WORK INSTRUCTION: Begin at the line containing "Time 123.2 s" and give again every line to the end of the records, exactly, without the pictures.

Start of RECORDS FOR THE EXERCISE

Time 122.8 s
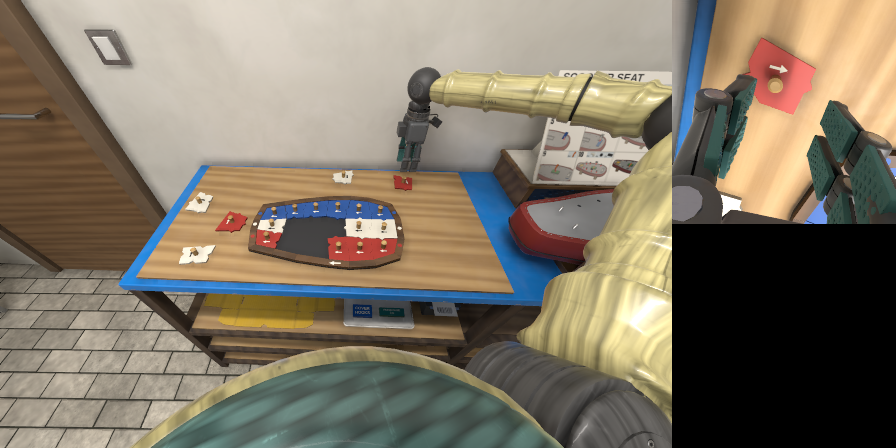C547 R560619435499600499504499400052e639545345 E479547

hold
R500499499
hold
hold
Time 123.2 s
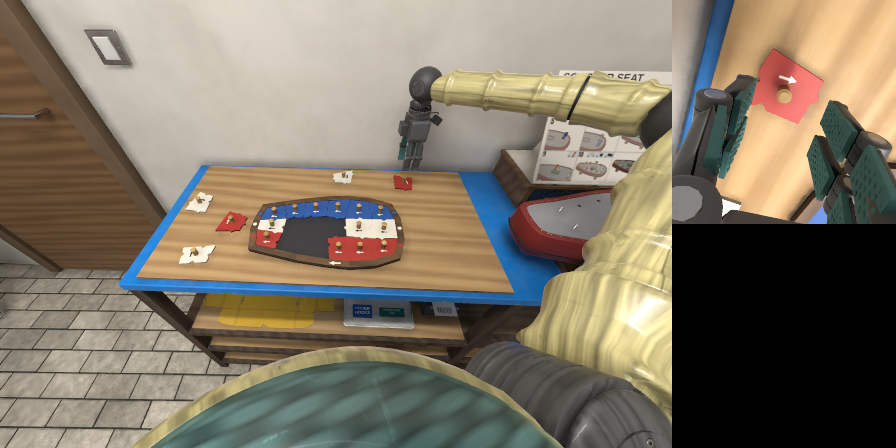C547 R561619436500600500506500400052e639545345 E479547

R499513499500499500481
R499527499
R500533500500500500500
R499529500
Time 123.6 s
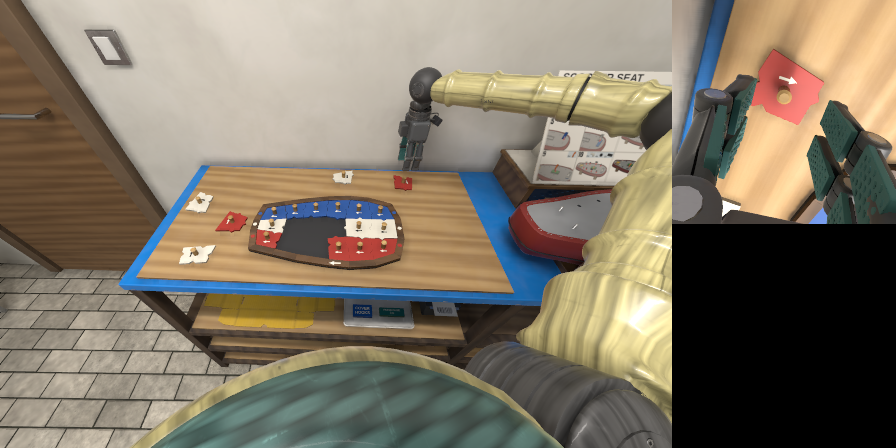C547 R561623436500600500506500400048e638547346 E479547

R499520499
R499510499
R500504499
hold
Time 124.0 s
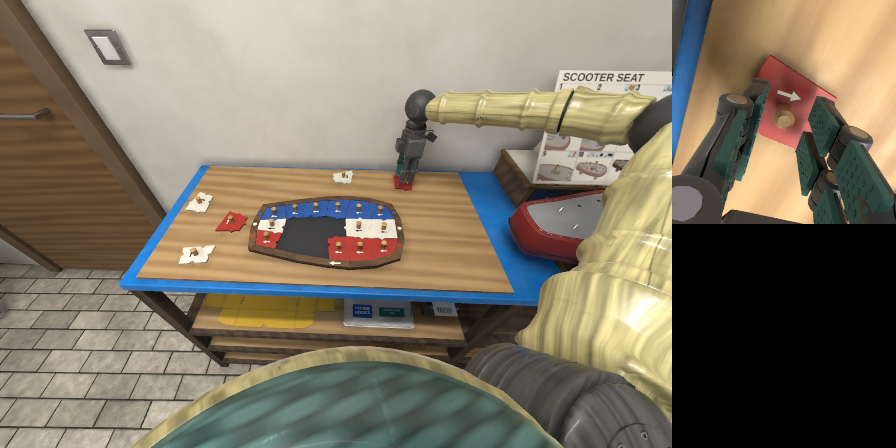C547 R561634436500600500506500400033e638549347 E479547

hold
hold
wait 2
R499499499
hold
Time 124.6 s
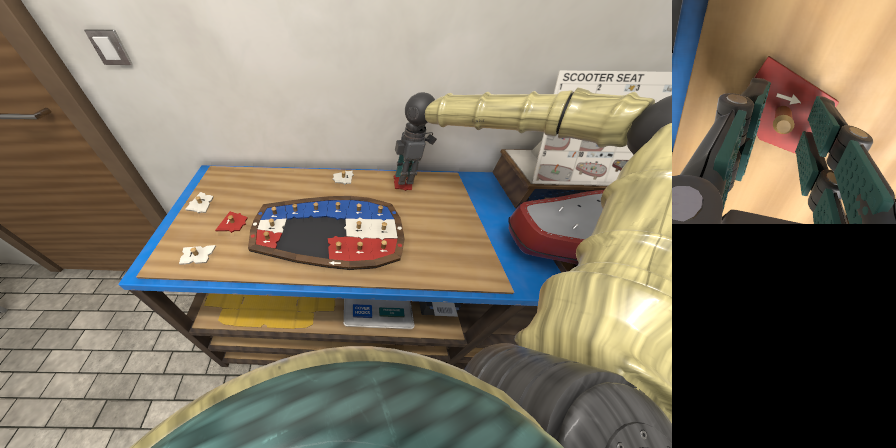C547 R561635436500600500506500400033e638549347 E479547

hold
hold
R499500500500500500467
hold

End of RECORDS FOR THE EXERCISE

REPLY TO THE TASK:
Time 123.2 s
C547 R561619436500600500506500400052e639545345 E479547

R499513499500499500481
R499527499
R500533500500500500500
R499529500
Time 123.6 s
C547 R561623436500600500506500400048e638547346 E479547

R499520499
R499510499
R500504499
hold
Time 124.0 s
C547 R561634436500600500506500400033e638549347 E479547

hold
hold
wait 2
R499499499
hold
Time 124.6 s
C547 R561635436500600500506500400033e638549347 E479547

hold
hold
R499500500500500500467
hold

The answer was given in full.